The in vivo immunomodulatory and synergistic anti-tumor activity of thymosin α1-thymopentin fusion peptide and its binding to TLR2.

Abstract	In the present study, the immunomodulatory and synergistic anti-tumor activity of thymosin α1-thymopentin fusion peptide (Tα1-TP5) was investigated in vivo. In addition, the potential receptor of Tα1-TP5 was investigated by surface plasmon resonance (SPR) binding studies. It was found that Tα1-TP5 (305 μg/kg) alleviated immunosuppression induced by hydrocortisone (HC). Tα1-TP5 (305 μg/kg) combined with cyclophosphamide (CY) had a better tumor growth inhibitory effect than CY alone. Furthermore, Tα1-TP5 had a higher affinity (KD=6.84 μmol/L) to toll-like receptor 2 (TLR2) than Tα1 (K(D)=35.4 μmol/L), but its affinity was not significantly different from that of TP5. The results of our present work indicate that Tα1-TP5 can possibly be developed as a new immunomodulatory agent.
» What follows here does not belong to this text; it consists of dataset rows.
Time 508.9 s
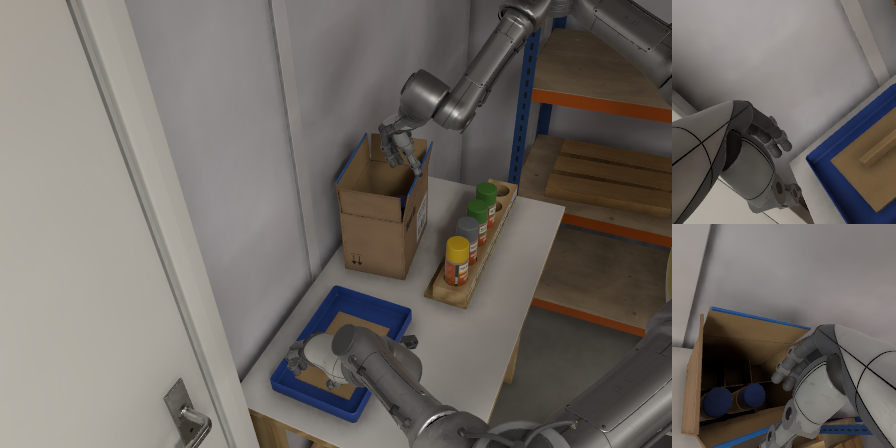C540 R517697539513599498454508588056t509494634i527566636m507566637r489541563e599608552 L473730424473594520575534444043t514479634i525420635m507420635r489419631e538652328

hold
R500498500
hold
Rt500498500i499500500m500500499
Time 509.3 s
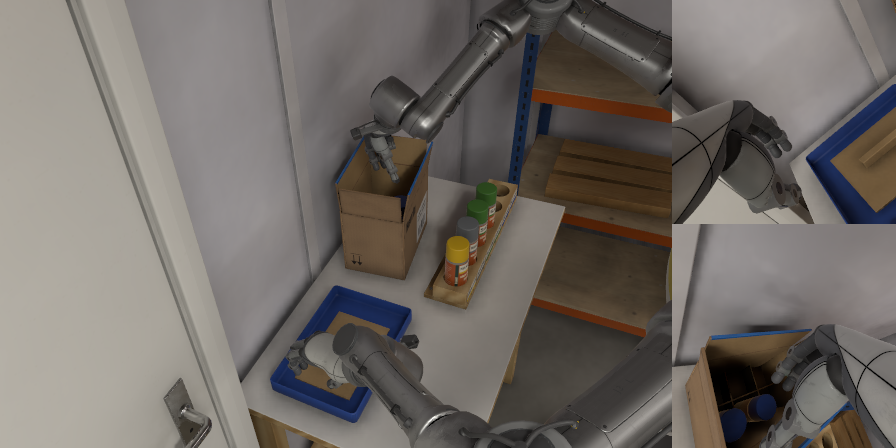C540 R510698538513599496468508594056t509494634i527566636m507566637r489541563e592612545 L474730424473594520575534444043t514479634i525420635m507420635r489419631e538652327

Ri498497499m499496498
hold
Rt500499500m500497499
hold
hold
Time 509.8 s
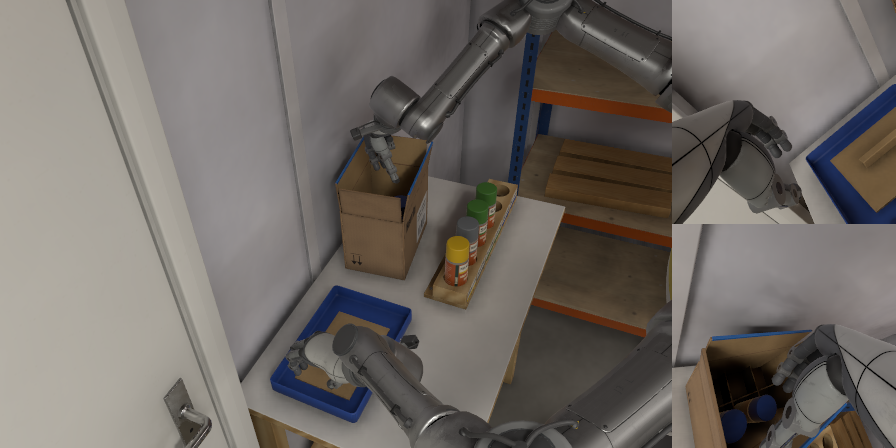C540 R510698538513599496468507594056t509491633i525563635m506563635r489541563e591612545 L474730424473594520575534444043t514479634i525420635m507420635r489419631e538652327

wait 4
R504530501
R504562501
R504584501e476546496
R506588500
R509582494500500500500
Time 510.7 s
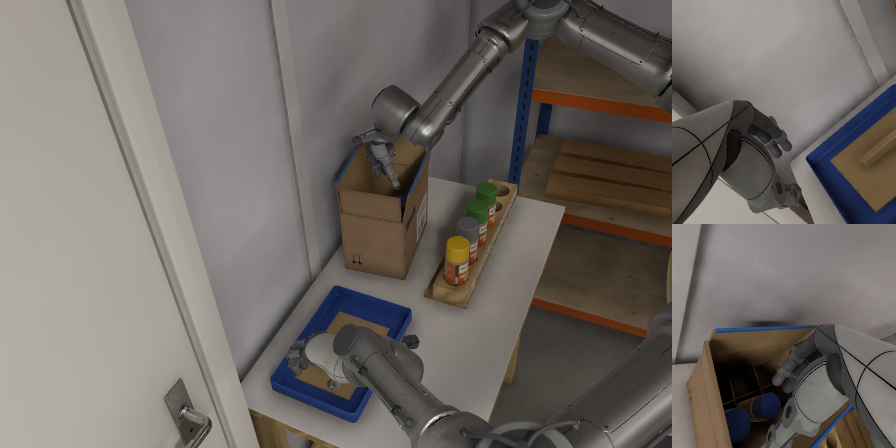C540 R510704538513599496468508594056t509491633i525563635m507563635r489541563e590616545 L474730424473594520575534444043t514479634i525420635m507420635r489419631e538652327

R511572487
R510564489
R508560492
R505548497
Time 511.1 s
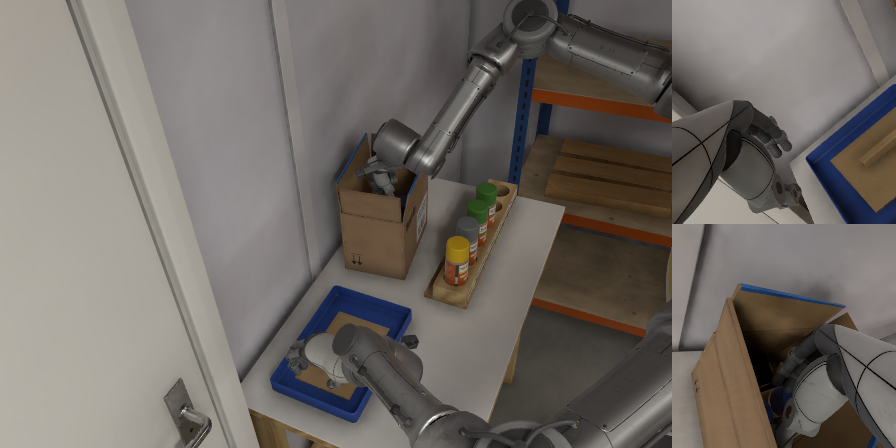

Authors	Juan Li, Yanna Cheng, Xinke Zhang, Lei Zheng, Zhen Han, Pingli Li, Yuliang Xiao, Qian Zhang, Fengshan Wang
Journal	Cancer letters (Cancer Lett) Vol. 337 Issue 2 Pg. 237-47 (Sep 01 2013) ISSN: 1872-7980 [Electronic] Ireland
PMID	23684552 (Publication Type: Journal Article)
Copyright	Copyright © 2013 Elsevier Ireland Ltd. All rights reserved.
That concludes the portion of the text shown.